Read The World Beyond the Hill: Science Fiction and the Quest for Transcendence Online
Authors: Alexei Panshin,Cory Panshin
Moreover, as a striking confirmation that factors indeed may change and new relationships result, immediately after Heinlein wrote “Blowups Happen,” the balance of power between him and John Campbell began to alter radically.
By that time, early in 1940, Campbell had come to recognize what a uniquely capable and innovative writer he had found in Heinlein. He was now eager to get his hands on any new piece of work that Heinlein turned out.
However, it was at precisely this moment that Heinlein succeeded in paying off the mortgage that had caused him to take up writing in the first place, and threw a mortgage-burning party to celebrate.
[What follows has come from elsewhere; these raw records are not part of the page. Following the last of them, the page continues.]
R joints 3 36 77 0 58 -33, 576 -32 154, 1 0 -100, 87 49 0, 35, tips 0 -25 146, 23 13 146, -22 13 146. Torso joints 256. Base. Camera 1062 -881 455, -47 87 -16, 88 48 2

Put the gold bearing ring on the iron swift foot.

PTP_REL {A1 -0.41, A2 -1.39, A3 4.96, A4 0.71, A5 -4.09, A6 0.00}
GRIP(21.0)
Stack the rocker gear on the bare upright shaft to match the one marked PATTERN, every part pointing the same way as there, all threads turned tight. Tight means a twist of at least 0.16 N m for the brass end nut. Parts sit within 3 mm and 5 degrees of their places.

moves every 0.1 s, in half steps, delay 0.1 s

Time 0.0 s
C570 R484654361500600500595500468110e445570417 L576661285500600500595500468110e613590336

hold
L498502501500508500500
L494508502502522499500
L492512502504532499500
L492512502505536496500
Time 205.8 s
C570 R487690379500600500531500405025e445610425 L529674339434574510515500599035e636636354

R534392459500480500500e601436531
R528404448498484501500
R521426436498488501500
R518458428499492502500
He no longer felt obligated to write SF. He was now master of his own options.
If Heinlein did choose to continue to write for a little longer, perhaps to the end of the year, well, that was only because he saw some convenience in it. He could certainly use a newer car, and a few other things. He had it in mind to take a trip to New York, among other reasons because he wanted to finally meet John Campbell face to face. And he did have a bunch of stories already worked out and needing to be written.
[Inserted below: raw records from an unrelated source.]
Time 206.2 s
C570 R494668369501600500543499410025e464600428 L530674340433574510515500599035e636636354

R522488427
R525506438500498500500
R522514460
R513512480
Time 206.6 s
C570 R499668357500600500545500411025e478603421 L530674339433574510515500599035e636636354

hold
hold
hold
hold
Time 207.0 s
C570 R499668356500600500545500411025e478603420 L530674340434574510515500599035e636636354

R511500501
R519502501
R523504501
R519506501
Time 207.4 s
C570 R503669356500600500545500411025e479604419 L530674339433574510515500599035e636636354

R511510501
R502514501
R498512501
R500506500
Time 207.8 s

But there was this vital difference. Up until now, Heinlein had felt it necessary to please Campbell, to play along with the editor and accede to all his requests and suggestions. But no longer. Now, if he were to continue to write SF, it would be on his own terms or not at all.
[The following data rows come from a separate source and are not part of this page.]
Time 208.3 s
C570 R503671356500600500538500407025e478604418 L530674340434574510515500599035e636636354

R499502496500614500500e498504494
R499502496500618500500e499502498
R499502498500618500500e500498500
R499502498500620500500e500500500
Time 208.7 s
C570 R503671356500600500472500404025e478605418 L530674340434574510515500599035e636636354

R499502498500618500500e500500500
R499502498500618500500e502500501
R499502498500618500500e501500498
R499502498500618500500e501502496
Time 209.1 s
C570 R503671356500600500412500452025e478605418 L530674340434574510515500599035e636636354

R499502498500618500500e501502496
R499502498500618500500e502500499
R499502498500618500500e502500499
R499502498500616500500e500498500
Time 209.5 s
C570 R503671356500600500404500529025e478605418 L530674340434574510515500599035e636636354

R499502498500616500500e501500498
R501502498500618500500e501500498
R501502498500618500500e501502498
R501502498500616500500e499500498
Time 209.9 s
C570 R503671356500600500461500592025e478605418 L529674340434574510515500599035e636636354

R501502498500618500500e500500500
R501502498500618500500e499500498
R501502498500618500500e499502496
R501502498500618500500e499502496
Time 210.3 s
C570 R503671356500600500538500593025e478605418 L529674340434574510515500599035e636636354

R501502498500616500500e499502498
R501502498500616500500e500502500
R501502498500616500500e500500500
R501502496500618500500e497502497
The immediate test of this would be “Magic, Inc.,” Heinlein’s first post-mortgage story. Just as he had done before with very little success, Heinlein took large chunks of personally meaningful material and put them into another strange speculative story. In this fantasy short novel, he would once more express his horrified fascination with American business and political corruption, his strong conviction that the ordinary reality of present social consensus is not the only possible reality, and his accumulated knowledge of a forbidden area of study—in this case, magic and witchcraft.
However, this time, with something between a glint and a twinkle in his eye, Heinlein would combine these factors with the very elements that Campbell had been asking for in his science fiction stories for
Astounding:
plausible argument, universal operating principles, and more fiction about the future. There would be no chance that this story would come across as vague or flabby. Every trick of plausible presentation that Heinlein had worked up for his science fiction stories, he would employ in this not-altogether-serious fantasy.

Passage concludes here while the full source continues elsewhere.